Calibrating hydroclimate proxies in a southern Portuguese speleothem

Indroduction

Stable isotopes archived in calcium carbonate cave deposits such as stalagmites have been widely used to reconstruct past climates. Varous climatic porcesses impact the isotope ratios in both precipitation and clacite precipitation. However, various processes can influence the isotope signal recorded in speleothems, potentially obscuring climate signals. Stalagmite oxygen isotopes can record the d18O values of regional precipitation or temperature and hence hydroclimate, but processes such as soil and karst water evaporation, mixing, and seasonally biased carbonate precipitation may complicate the the isotopic signature of stalagmite. Stalagmite carbon isotopes can record soil metabolism, which is also related to hydroclimate, but are also impacted by kinetic effects during degassing and calcite precipitation.
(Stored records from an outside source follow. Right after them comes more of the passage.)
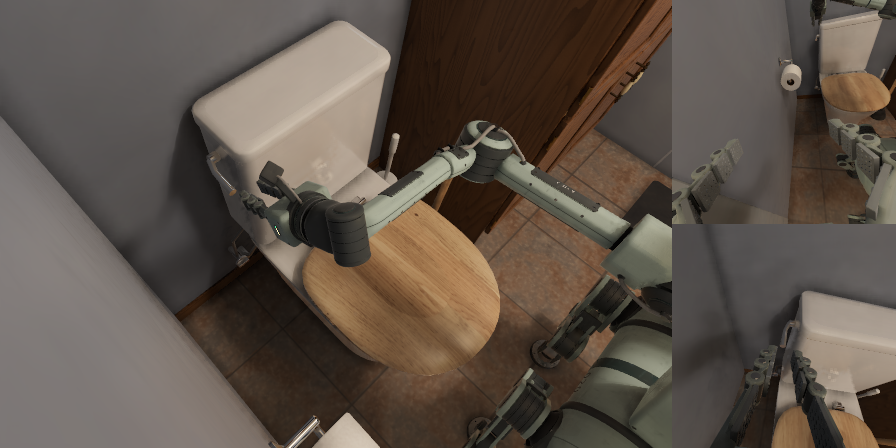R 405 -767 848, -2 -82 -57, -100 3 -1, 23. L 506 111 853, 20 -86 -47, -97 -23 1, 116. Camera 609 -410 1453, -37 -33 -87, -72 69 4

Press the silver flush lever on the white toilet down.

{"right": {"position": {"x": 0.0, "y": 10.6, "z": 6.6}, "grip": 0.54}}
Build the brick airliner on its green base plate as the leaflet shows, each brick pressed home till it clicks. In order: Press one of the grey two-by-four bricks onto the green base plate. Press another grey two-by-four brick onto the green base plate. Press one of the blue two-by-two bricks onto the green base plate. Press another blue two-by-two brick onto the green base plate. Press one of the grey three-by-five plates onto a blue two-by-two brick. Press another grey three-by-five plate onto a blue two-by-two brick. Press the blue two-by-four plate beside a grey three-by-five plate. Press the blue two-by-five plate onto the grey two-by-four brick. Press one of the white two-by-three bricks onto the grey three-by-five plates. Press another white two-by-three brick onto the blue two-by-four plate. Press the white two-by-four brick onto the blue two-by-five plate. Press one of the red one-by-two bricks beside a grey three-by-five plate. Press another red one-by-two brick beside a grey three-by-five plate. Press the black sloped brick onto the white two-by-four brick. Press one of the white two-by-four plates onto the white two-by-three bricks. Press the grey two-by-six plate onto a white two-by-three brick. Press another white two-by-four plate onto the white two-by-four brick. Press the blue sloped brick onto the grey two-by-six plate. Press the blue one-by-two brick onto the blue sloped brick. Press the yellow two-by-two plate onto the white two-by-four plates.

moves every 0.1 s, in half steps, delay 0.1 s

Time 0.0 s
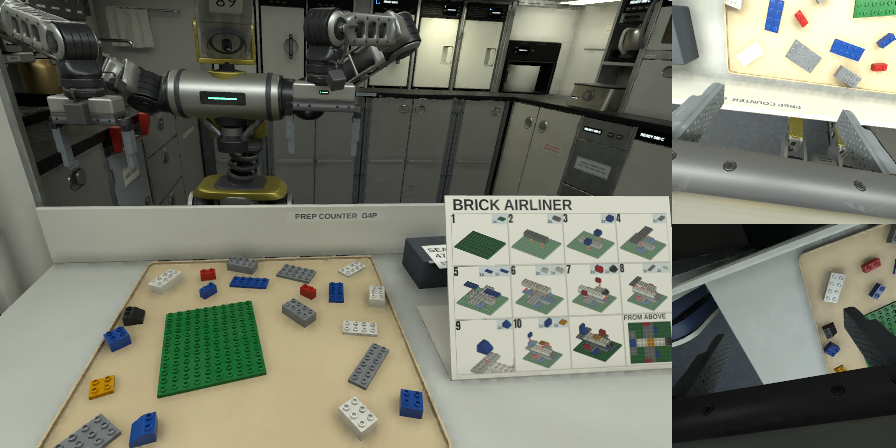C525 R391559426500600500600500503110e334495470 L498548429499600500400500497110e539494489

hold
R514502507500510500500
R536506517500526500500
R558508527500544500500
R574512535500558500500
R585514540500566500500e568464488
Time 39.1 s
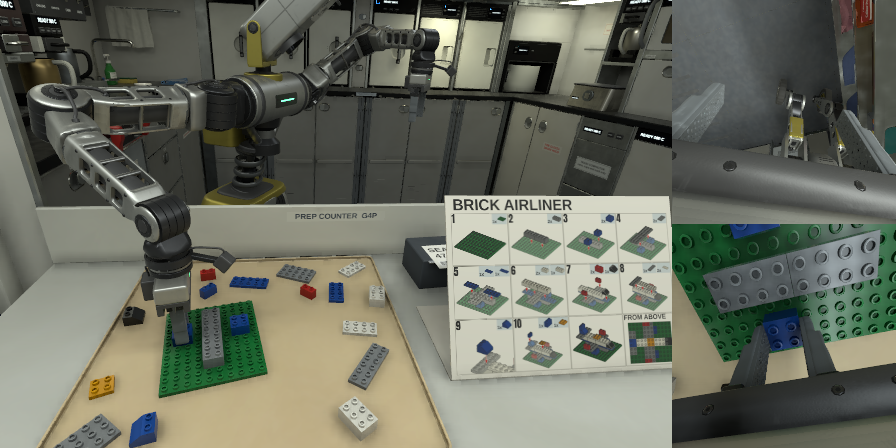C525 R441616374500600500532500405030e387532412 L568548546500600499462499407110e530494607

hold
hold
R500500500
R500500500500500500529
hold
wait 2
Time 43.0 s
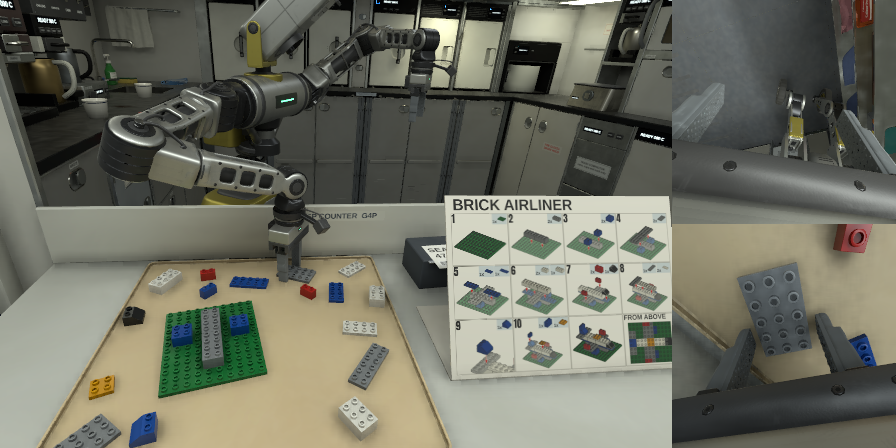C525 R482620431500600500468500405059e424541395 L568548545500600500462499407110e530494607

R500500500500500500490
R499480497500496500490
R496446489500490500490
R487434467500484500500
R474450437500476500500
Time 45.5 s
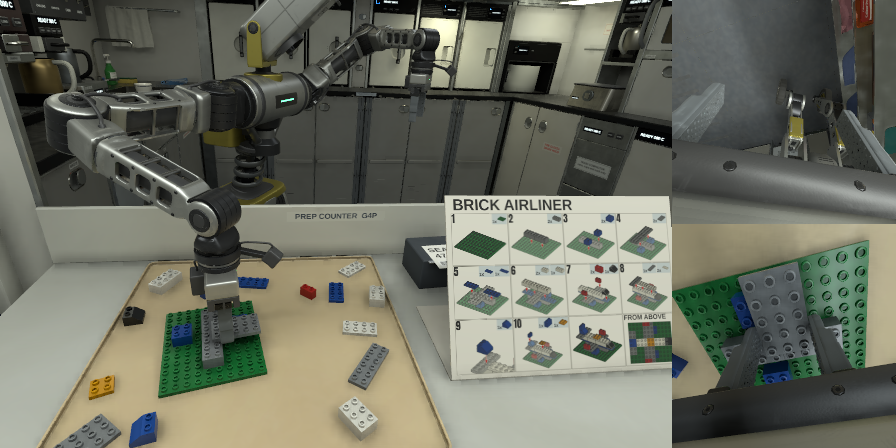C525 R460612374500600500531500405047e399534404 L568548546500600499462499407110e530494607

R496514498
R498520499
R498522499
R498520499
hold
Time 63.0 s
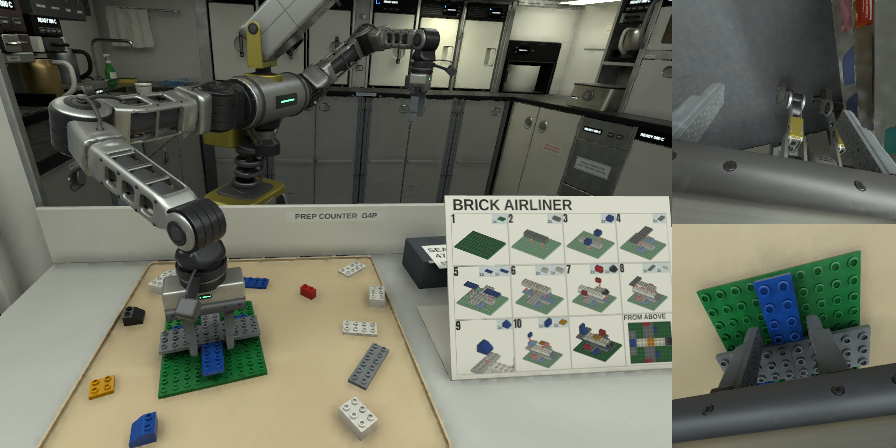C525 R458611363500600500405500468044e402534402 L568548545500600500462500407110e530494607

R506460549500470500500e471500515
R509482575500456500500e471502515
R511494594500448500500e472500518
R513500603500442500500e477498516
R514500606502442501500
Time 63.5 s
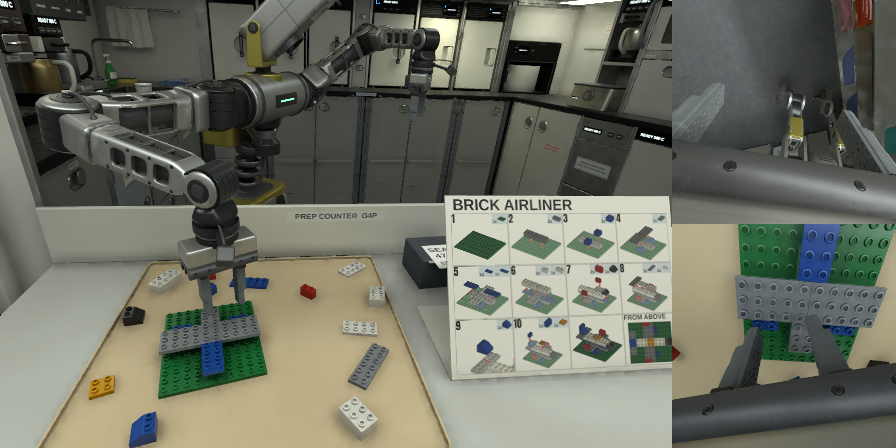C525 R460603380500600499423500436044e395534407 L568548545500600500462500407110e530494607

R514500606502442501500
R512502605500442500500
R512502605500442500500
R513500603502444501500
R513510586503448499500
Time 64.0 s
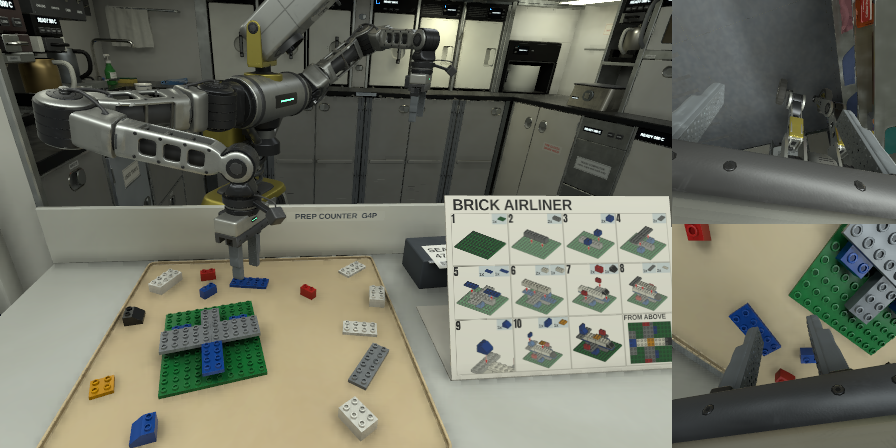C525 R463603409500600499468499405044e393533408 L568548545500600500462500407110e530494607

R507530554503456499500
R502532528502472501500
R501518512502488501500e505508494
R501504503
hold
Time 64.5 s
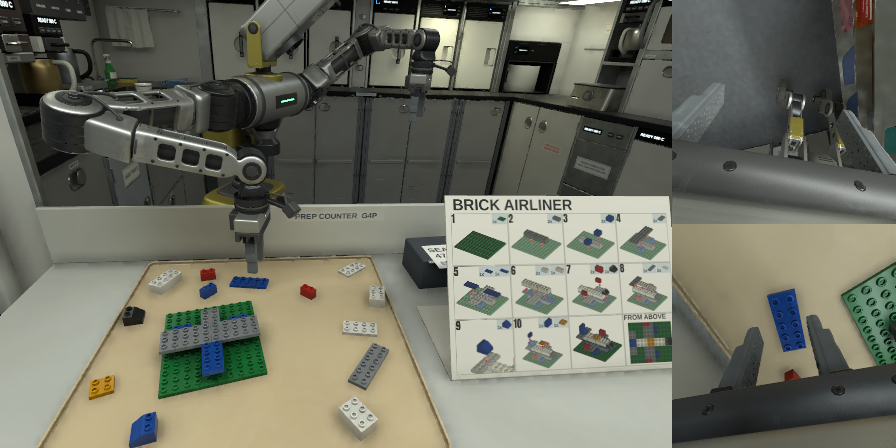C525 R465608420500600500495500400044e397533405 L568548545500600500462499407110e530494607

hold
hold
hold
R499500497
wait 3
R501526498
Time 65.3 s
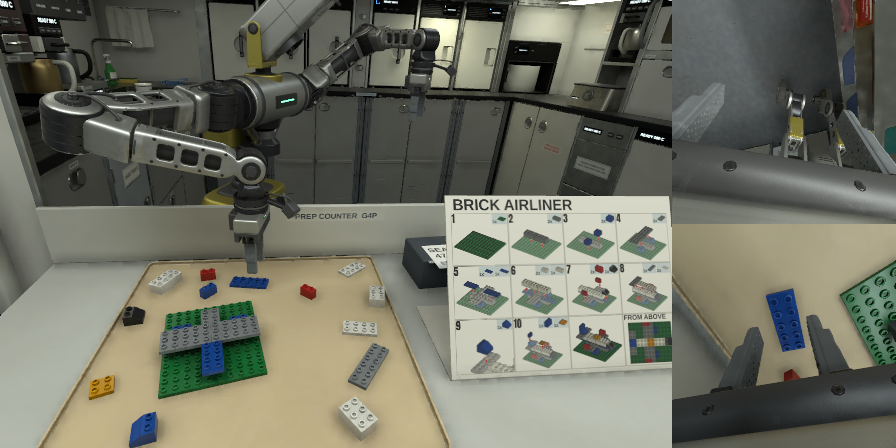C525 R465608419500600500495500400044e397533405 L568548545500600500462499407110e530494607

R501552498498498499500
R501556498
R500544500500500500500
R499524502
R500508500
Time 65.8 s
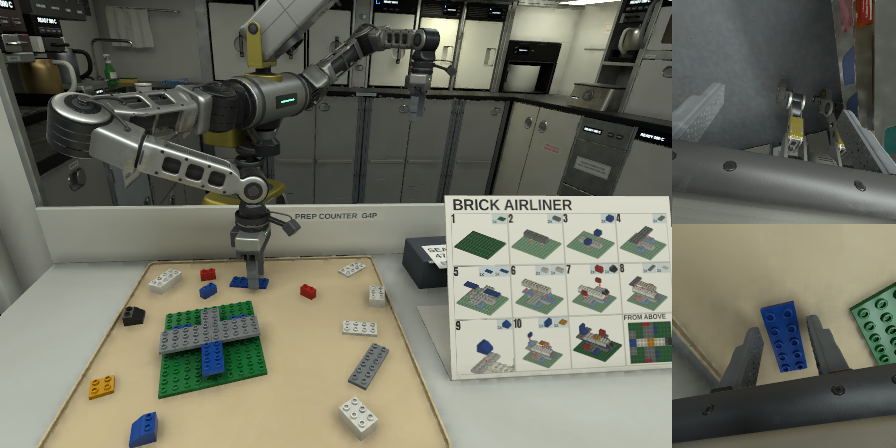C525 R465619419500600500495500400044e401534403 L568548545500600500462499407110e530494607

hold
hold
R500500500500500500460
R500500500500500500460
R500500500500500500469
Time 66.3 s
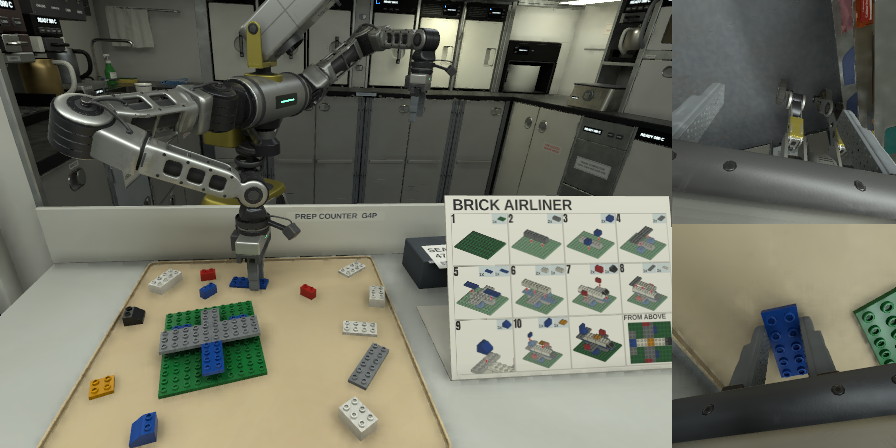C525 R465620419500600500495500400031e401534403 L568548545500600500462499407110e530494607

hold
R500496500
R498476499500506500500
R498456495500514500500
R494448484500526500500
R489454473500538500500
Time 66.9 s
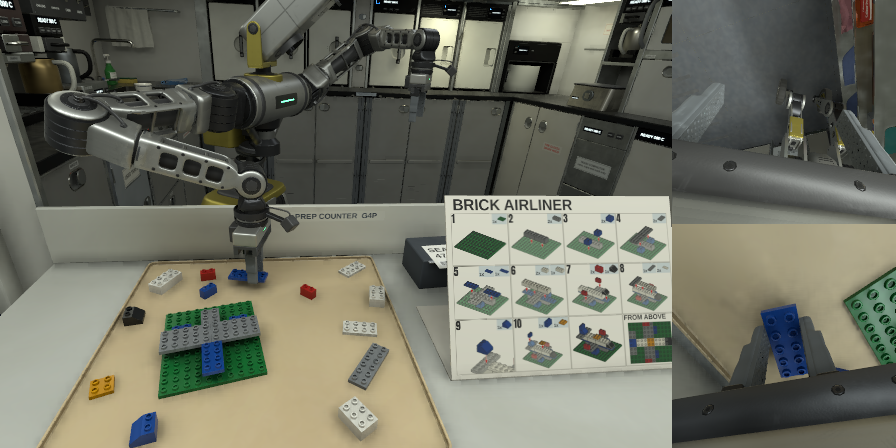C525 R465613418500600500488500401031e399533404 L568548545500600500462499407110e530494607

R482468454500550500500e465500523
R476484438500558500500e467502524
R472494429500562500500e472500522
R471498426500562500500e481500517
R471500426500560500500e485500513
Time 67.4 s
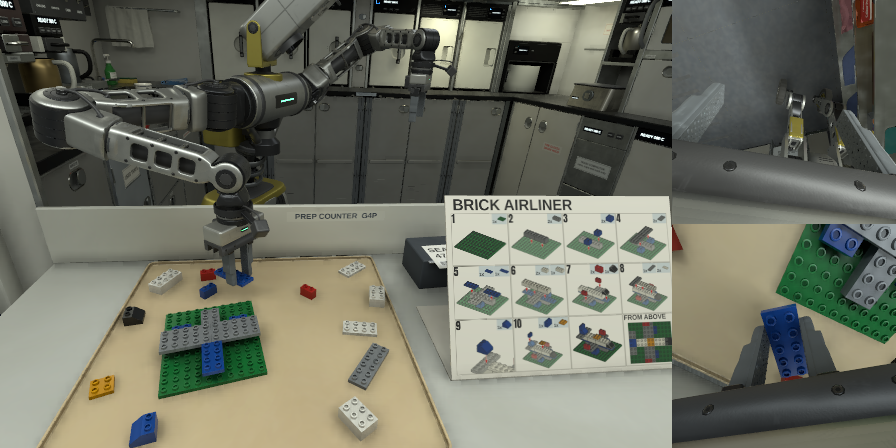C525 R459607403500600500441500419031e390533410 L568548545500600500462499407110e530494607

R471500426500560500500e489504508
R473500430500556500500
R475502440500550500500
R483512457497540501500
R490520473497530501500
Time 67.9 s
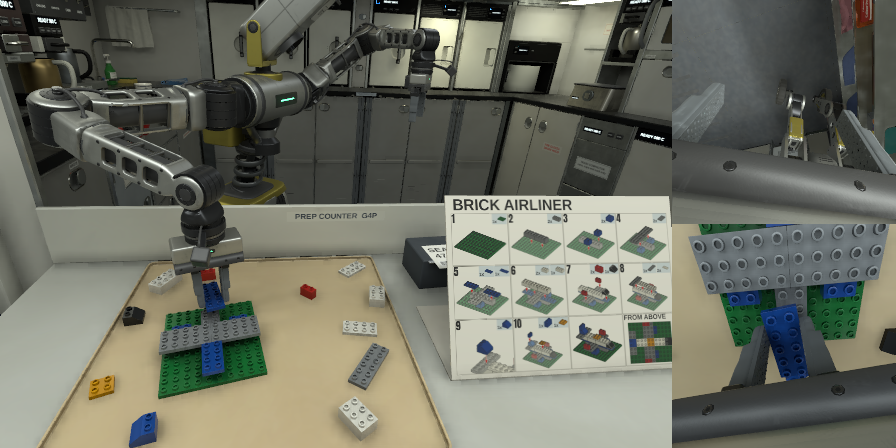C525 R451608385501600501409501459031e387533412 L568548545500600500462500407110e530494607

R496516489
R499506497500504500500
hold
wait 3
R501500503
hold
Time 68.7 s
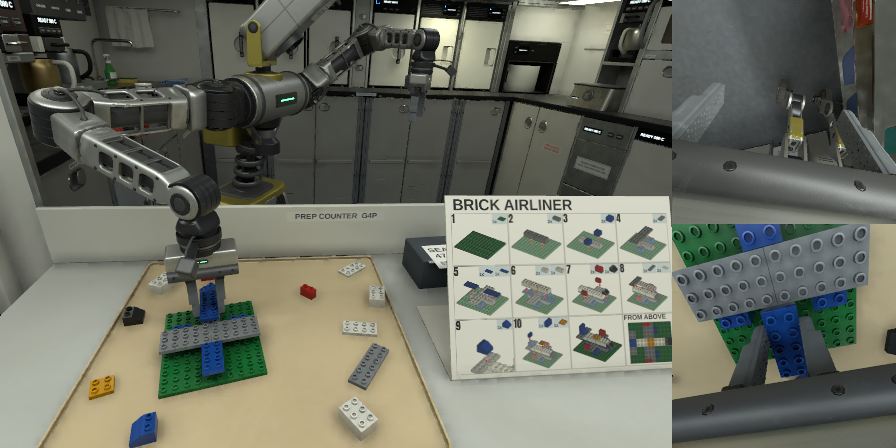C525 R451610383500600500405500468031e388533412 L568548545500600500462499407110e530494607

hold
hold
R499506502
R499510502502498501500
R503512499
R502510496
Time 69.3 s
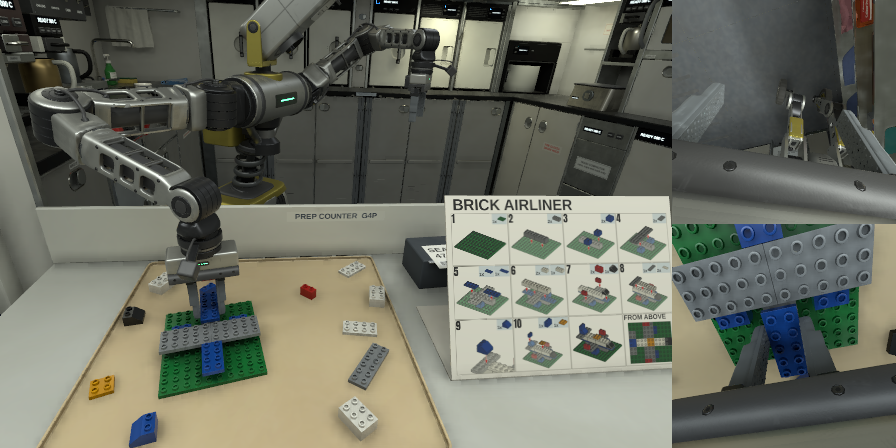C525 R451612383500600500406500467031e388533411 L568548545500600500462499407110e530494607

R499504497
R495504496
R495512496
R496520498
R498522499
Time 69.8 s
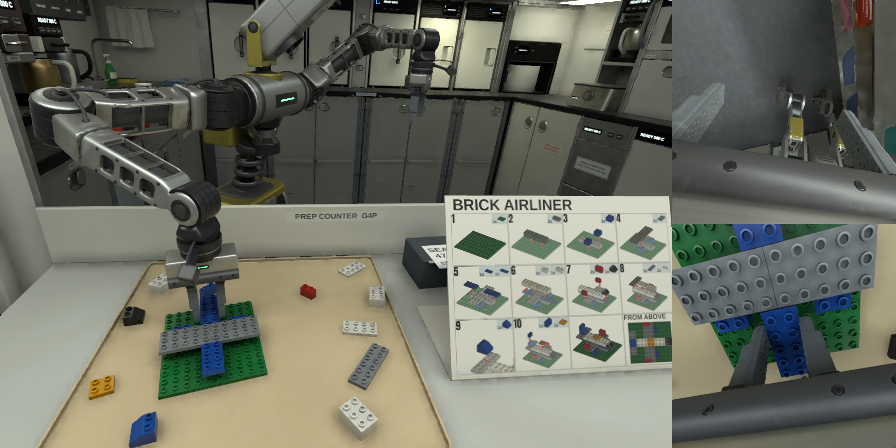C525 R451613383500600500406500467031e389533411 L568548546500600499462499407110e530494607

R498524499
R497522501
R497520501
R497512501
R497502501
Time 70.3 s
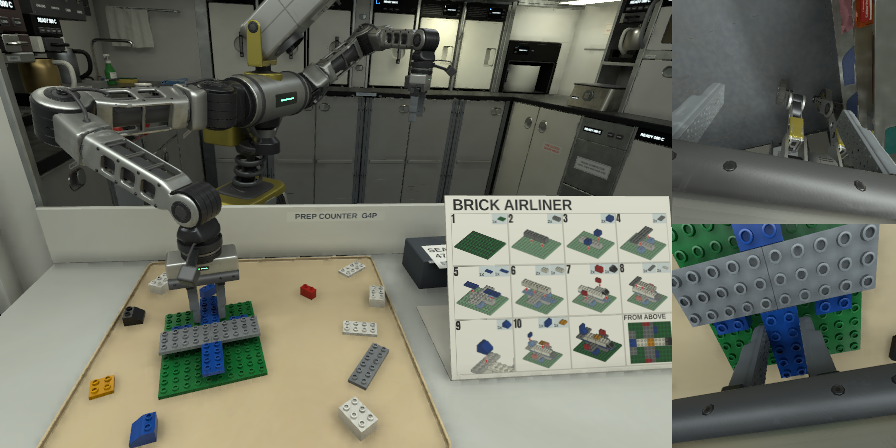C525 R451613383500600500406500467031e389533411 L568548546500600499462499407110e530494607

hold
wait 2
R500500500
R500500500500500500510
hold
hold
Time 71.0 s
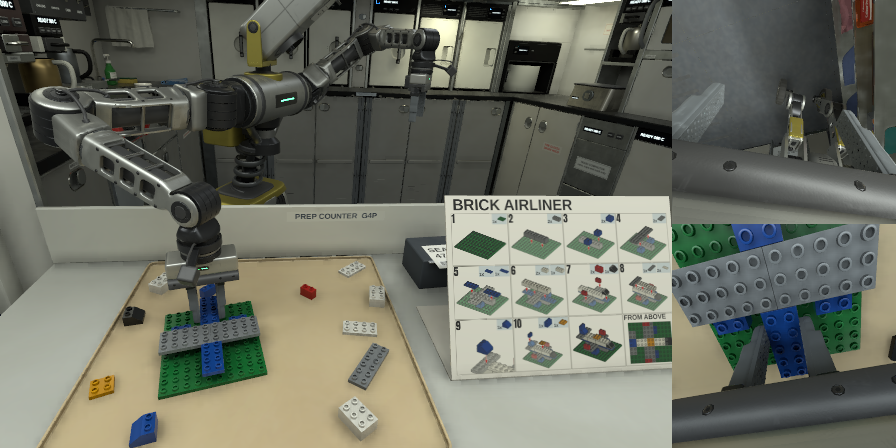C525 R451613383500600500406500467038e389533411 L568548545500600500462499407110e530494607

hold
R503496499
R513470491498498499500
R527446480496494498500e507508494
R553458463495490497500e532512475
The goal of this study if to use high-resolution oxygen and carbon isotopes from in a small stalagmite (5 cm in height) with a modern top from Companheira cave in in southern Portugal. Prior anaylysis determined that the oxygen isotope ratios of the calcite indicate that the stalagmite precipitated in equilibrium with cave drip water. Equilibrium between calcite and drip water allows for the assumption that the isotopic signature of the stalagmite accurately reflects the isotopic signature of local precipitation. Given today’s modern rapid climate change, understanding how a particular climate system has changed over time and analyzing why this change may have occured is crucial. Comprehensive paleoclimate studies can be conducted once a calibration between speolothem and precipitaton is made, which is why this particular project is necessary. Following paleoclimate studies may be able to give us an idea of how our current climate change may impact regional preciptation and climate systems. Further development of time series developed in this study and a better age model will allow for a more comprehensive evaluation of dynamical changes in the regional climate system through time, particularly in the spatial extent and intensity of the Azores High, a system which strongly impacts precipitation in this region.

Regional Conext of Study Site

library(readxl)
library(tidyverse)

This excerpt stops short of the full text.